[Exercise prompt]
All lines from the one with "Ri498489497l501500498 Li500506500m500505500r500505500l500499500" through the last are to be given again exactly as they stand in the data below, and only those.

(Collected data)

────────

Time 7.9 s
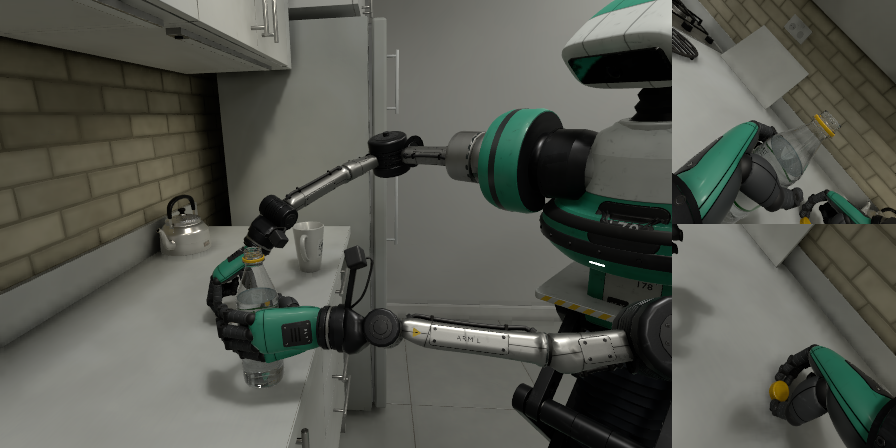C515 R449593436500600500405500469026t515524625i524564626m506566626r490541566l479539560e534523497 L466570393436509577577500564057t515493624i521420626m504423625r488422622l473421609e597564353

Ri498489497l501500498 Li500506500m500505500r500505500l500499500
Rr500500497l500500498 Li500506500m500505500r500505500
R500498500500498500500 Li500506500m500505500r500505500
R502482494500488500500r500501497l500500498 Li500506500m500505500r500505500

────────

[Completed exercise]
Ri498489497l501500498 Li500506500m500505500r500505500l500499500
Rr500500497l500500498 Li500506500m500505500r500505500
R500498500500498500500 Li500506500m500505500r500505500
R502482494500488500500r500501497l500500498 Li500506500m500505500r500505500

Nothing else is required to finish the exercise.